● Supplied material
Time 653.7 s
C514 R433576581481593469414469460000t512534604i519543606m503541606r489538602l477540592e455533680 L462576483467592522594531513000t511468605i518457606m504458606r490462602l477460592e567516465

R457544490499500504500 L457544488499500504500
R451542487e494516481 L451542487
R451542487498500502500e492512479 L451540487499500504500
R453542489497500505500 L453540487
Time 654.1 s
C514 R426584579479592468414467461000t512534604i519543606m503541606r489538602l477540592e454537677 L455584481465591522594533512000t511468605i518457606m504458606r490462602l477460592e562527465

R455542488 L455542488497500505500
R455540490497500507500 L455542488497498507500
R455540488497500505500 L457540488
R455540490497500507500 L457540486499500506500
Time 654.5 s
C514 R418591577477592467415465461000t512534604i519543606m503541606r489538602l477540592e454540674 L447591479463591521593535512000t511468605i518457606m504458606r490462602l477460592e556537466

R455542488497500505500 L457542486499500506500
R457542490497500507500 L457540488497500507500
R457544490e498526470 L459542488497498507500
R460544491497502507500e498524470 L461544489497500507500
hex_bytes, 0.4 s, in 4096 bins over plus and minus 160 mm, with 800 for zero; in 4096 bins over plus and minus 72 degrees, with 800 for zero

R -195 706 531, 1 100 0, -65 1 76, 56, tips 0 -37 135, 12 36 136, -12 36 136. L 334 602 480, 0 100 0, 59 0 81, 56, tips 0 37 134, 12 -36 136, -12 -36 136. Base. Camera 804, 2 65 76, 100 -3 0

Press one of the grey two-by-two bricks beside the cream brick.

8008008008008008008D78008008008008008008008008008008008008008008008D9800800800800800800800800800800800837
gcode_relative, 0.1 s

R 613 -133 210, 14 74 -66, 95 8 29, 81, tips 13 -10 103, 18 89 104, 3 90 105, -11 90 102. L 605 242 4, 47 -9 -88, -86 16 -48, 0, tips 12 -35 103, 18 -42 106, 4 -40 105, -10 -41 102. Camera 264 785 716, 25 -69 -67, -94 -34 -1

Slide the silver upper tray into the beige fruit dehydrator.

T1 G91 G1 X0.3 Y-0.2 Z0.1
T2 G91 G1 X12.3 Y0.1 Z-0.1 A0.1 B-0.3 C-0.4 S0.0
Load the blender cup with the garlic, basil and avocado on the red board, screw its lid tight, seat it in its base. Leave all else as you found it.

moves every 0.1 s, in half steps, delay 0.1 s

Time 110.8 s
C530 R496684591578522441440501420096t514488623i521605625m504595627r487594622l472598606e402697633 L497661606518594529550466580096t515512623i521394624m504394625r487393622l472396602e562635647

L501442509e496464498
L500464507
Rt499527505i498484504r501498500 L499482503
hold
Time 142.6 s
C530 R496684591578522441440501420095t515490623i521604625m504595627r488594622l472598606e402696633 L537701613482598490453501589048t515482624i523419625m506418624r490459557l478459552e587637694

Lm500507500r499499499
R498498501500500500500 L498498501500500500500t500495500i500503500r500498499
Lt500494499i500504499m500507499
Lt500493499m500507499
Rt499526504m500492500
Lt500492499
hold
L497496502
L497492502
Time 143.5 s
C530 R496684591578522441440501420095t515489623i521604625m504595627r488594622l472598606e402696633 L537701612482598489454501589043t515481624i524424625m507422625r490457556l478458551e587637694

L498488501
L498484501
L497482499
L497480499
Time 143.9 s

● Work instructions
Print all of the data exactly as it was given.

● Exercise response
Time 653.7 s
C514 R433576581481593469414469460000t512534604i519543606m503541606r489538602l477540592e455533680 L462576483467592522594531513000t511468605i518457606m504458606r490462602l477460592e567516465

R457544490499500504500 L457544488499500504500
R451542487e494516481 L451542487
R451542487498500502500e492512479 L451540487499500504500
R453542489497500505500 L453540487
Time 654.1 s
C514 R426584579479592468414467461000t512534604i519543606m503541606r489538602l477540592e454537677 L455584481465591522594533512000t511468605i518457606m504458606r490462602l477460592e562527465

R455542488 L455542488497500505500
R455540490497500507500 L455542488497498507500
R455540488497500505500 L457540488
R455540490497500507500 L457540486499500506500
Time 654.5 s
C514 R418591577477592467415465461000t512534604i519543606m503541606r489538602l477540592e454540674 L447591479463591521593535512000t511468605i518457606m504458606r490462602l477460592e556537466

R455542488497500505500 L457542486499500506500
R457542490497500507500 L457540488497500507500
R457544490e498526470 L459542488497498507500
R460544491497502507500e498524470 L461544489497500507500
hex_bytes, 0.4 s, in 4096 bins over plus and minus 160 mm, with 800 for zero; in 4096 bins over plus and minus 72 degrees, with 800 for zero

R -195 706 531, 1 100 0, -65 1 76, 56, tips 0 -37 135, 12 36 136, -12 36 136. L 334 602 480, 0 100 0, 59 0 81, 56, tips 0 37 134, 12 -36 136, -12 -36 136. Base. Camera 804, 2 65 76, 100 -3 0

Press one of the grey two-by-two bricks beside the cream brick.

8008008008008008008D78008008008008008008008008008008008008008008008D9800800800800800800800800800800800837
gcode_relative, 0.1 s

R 613 -133 210, 14 74 -66, 95 8 29, 81, tips 13 -10 103, 18 89 104, 3 90 105, -11 90 102. L 605 242 4, 47 -9 -88, -86 16 -48, 0, tips 12 -35 103, 18 -42 106, 4 -40 105, -10 -41 102. Camera 264 785 716, 25 -69 -67, -94 -34 -1

Slide the silver upper tray into the beige fruit dehydrator.

T1 G91 G1 X0.3 Y-0.2 Z0.1
T2 G91 G1 X12.3 Y0.1 Z-0.1 A0.1 B-0.3 C-0.4 S0.0
Load the blender cup with the garlic, basil and avocado on the red board, screw its lid tight, seat it in its base. Leave all else as you found it.

moves every 0.1 s, in half steps, delay 0.1 s

Time 110.8 s
C530 R496684591578522441440501420096t514488623i521605625m504595627r487594622l472598606e402697633 L497661606518594529550466580096t515512623i521394624m504394625r487393622l472396602e562635647

L501442509e496464498
L500464507
Rt499527505i498484504r501498500 L499482503
hold
Time 142.6 s
C530 R496684591578522441440501420095t515490623i521604625m504595627r488594622l472598606e402696633 L537701613482598490453501589048t515482624i523419625m506418624r490459557l478459552e587637694

Lm500507500r499499499
R498498501500500500500 L498498501500500500500t500495500i500503500r500498499
Lt500494499i500504499m500507499
Lt500493499m500507499
Rt499526504m500492500
Lt500492499
hold
L497496502
L497492502
Time 143.5 s
C530 R496684591578522441440501420095t515489623i521604625m504595627r488594622l472598606e402696633 L537701612482598489454501589043t515481624i524424625m507422625r490457556l478458551e587637694

L498488501
L498484501
L497482499
L497480499
Time 143.9 s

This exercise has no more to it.